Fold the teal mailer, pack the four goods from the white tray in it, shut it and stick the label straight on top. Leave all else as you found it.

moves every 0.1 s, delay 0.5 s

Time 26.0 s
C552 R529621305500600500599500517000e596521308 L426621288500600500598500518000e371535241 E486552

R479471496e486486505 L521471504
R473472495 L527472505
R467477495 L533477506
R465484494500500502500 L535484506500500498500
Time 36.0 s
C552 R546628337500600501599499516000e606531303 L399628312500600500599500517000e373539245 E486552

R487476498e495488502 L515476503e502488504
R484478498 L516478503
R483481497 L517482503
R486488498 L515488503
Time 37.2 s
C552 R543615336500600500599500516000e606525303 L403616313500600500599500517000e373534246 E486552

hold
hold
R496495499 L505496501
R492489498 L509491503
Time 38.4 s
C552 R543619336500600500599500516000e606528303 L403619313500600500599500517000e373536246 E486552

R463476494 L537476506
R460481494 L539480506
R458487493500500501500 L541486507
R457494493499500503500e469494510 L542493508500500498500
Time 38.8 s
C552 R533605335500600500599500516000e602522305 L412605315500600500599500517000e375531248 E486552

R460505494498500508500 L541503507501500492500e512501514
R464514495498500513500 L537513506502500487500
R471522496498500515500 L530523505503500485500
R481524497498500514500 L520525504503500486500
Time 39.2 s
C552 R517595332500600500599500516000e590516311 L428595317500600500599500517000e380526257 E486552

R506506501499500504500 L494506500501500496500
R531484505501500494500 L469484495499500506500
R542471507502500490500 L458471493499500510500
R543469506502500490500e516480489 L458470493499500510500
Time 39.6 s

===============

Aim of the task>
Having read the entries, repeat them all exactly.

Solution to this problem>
Fold the teal mailer, pack the four goods from the white tray in it, shut it and stick the label straight on top. Leave all else as you found it.

moves every 0.1 s, delay 0.5 s

Time 26.0 s
C552 R529621305500600500599500517000e596521308 L426621288500600500598500518000e371535241 E486552

R479471496e486486505 L521471504
R473472495 L527472505
R467477495 L533477506
R465484494500500502500 L535484506500500498500
Time 36.0 s
C552 R546628337500600501599499516000e606531303 L399628312500600500599500517000e373539245 E486552

R487476498e495488502 L515476503e502488504
R484478498 L516478503
R483481497 L517482503
R486488498 L515488503
Time 37.2 s
C552 R543615336500600500599500516000e606525303 L403616313500600500599500517000e373534246 E486552

hold
hold
R496495499 L505496501
R492489498 L509491503
Time 38.4 s
C552 R543619336500600500599500516000e606528303 L403619313500600500599500517000e373536246 E486552

R463476494 L537476506
R460481494 L539480506
R458487493500500501500 L541486507
R457494493499500503500e469494510 L542493508500500498500
Time 38.8 s
C552 R533605335500600500599500516000e602522305 L412605315500600500599500517000e375531248 E486552

R460505494498500508500 L541503507501500492500e512501514
R464514495498500513500 L537513506502500487500
R471522496498500515500 L530523505503500485500
R481524497498500514500 L520525504503500486500
Time 39.2 s
C552 R517595332500600500599500516000e590516311 L428595317500600500599500517000e380526257 E486552

R506506501499500504500 L494506500501500496500
R531484505501500494500 L469484495499500506500
R542471507502500490500 L458471493499500510500
R543469506502500490500e516480489 L458470493499500510500
Time 39.6 s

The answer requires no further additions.